Using the kitchen stool, Emily smashed at the hole in the wall; a chunk of concrete fell away, then another. She squirmed through the hole and was out on the ledge.
George and Mildred cooed and flew away.
Emily scampered along the ledge to the co
rner, grabbed hold of some dangling wires and looked down. She was going to jump. She shuffled forward until she was teetering on the edge.
Warm blood ran down her leg.
Bastard!
I’ll jump. I’ll be done with this world and he won’t get this million and a half.
Win, win, for me!
Come on girl. Be brave. Jump!
She stood there savouring the moment.

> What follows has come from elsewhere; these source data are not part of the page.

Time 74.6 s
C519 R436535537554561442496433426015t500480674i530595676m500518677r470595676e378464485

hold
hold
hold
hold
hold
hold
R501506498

She was going to splatter herself all over the old fridges and cookers, thirteen floors down.
She imagined she was jumping off the rocks with Annie, like she did in Spain
She heard sirens. An ambulance pulled up in front of the building.
If I jump hard enough, I can land on them. That’ll keep ‘em busy, patching me up!
Bzzzzzzz...
Ouch!
She’d been stung! Again and again they stung her: on her leg, her arm, her face. Wasps were all over her, a swarm of them, buzzing in her eyes and ears and stinging her!
She jumped about like a mad thing; swing her arms to chase them away. She fell over and was half over the edge hanging onto the wires. She wriggled and twisted but there was no escape, they were still there, stinging her; chasing her like the bullies, trying to push her over the edge.
I’ll never give in to bullies. Never!
No, I’m not going to jump! That’s taking the easy route. I’m going to escape and be back home with Mum and Dad, eating fish and chips in the rain.
She was back on the ledge. She couldn’t see. She crawled back along until she found the rough edges of the hole, and wriggled through, landing face first on the kitchen floor.
14.
When she came to, her face was swollen and her body numb from stings and scratches. She had a splitting headache and couldn’t see properly. She tried to move but firm hands held her still. She hoped it wasn’t the grizzly. ‘What happened?’ she asked.